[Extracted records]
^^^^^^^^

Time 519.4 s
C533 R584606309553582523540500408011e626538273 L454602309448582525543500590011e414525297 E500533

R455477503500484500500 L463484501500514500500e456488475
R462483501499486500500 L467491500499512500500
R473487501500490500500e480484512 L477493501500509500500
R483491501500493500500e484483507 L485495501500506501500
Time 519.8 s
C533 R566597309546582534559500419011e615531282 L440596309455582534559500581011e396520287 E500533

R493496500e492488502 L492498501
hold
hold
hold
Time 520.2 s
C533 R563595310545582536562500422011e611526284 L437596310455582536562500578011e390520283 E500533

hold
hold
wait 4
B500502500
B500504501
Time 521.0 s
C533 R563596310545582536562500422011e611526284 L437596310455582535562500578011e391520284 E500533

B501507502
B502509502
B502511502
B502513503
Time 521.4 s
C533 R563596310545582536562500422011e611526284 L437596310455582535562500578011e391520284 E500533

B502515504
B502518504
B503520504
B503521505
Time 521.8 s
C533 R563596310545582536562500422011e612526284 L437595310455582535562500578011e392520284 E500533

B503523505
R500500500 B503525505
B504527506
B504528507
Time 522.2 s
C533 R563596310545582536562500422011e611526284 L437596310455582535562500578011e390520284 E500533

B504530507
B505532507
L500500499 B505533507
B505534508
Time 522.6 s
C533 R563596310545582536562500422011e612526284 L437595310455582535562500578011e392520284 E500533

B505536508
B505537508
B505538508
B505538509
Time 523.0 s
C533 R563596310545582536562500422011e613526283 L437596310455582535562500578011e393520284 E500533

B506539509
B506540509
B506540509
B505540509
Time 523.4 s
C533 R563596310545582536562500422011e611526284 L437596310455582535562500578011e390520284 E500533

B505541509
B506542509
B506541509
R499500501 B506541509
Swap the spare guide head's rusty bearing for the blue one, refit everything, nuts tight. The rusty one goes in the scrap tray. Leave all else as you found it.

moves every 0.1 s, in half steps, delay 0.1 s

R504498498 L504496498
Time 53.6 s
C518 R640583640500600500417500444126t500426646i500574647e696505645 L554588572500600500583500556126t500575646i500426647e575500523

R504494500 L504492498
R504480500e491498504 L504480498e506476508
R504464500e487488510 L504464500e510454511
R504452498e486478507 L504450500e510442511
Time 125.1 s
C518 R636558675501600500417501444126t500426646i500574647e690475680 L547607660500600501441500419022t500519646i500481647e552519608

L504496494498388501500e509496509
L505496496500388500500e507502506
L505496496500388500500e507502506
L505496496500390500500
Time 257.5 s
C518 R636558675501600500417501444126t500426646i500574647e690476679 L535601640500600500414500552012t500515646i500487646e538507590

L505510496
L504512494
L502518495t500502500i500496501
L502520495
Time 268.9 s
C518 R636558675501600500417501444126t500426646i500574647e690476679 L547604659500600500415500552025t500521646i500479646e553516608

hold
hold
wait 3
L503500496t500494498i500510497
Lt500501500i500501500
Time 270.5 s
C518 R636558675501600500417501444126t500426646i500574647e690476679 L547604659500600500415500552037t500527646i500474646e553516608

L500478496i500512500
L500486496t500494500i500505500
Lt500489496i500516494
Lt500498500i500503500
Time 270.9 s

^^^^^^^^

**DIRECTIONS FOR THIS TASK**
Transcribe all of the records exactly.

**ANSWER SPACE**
Time 519.4 s
C533 R584606309553582523540500408011e626538273 L454602309448582525543500590011e414525297 E500533

R455477503500484500500 L463484501500514500500e456488475
R462483501499486500500 L467491500499512500500
R473487501500490500500e480484512 L477493501500509500500
R483491501500493500500e484483507 L485495501500506501500
Time 519.8 s
C533 R566597309546582534559500419011e615531282 L440596309455582534559500581011e396520287 E500533

R493496500e492488502 L492498501
hold
hold
hold
Time 520.2 s
C533 R563595310545582536562500422011e611526284 L437596310455582536562500578011e390520283 E500533

hold
hold
wait 4
B500502500
B500504501
Time 521.0 s
C533 R563596310545582536562500422011e611526284 L437596310455582535562500578011e391520284 E500533

B501507502
B502509502
B502511502
B502513503
Time 521.4 s
C533 R563596310545582536562500422011e611526284 L437596310455582535562500578011e391520284 E500533

B502515504
B502518504
B503520504
B503521505
Time 521.8 s
C533 R563596310545582536562500422011e612526284 L437595310455582535562500578011e392520284 E500533

B503523505
R500500500 B503525505
B504527506
B504528507
Time 522.2 s
C533 R563596310545582536562500422011e611526284 L437596310455582535562500578011e390520284 E500533

B504530507
B505532507
L500500499 B505533507
B505534508
Time 522.6 s
C533 R563596310545582536562500422011e612526284 L437595310455582535562500578011e392520284 E500533

B505536508
B505537508
B505538508
B505538509
Time 523.0 s
C533 R563596310545582536562500422011e613526283 L437596310455582535562500578011e393520284 E500533

B506539509
B506540509
B506540509
B505540509
Time 523.4 s
C533 R563596310545582536562500422011e611526284 L437596310455582535562500578011e390520284 E500533

B505541509
B506542509
B506541509
R499500501 B506541509
Swap the spare guide head's rusty bearing for the blue one, refit everything, nuts tight. The rusty one goes in the scrap tray. Leave all else as you found it.

moves every 0.1 s, in half steps, delay 0.1 s

R504498498 L504496498
Time 53.6 s
C518 R640583640500600500417500444126t500426646i500574647e696505645 L554588572500600500583500556126t500575646i500426647e575500523

R504494500 L504492498
R504480500e491498504 L504480498e506476508
R504464500e487488510 L504464500e510454511
R504452498e486478507 L504450500e510442511
Time 125.1 s
C518 R636558675501600500417501444126t500426646i500574647e690475680 L547607660500600501441500419022t500519646i500481647e552519608

L504496494498388501500e509496509
L505496496500388500500e507502506
L505496496500388500500e507502506
L505496496500390500500
Time 257.5 s
C518 R636558675501600500417501444126t500426646i500574647e690476679 L535601640500600500414500552012t500515646i500487646e538507590

L505510496
L504512494
L502518495t500502500i500496501
L502520495
Time 268.9 s
C518 R636558675501600500417501444126t500426646i500574647e690476679 L547604659500600500415500552025t500521646i500479646e553516608

hold
hold
wait 3
L503500496t500494498i500510497
Lt500501500i500501500
Time 270.5 s
C518 R636558675501600500417501444126t500426646i500574647e690476679 L547604659500600500415500552037t500527646i500474646e553516608

L500478496i500512500
L500486496t500494500i500505500
Lt500489496i500516494
Lt500498500i500503500
Time 270.9 s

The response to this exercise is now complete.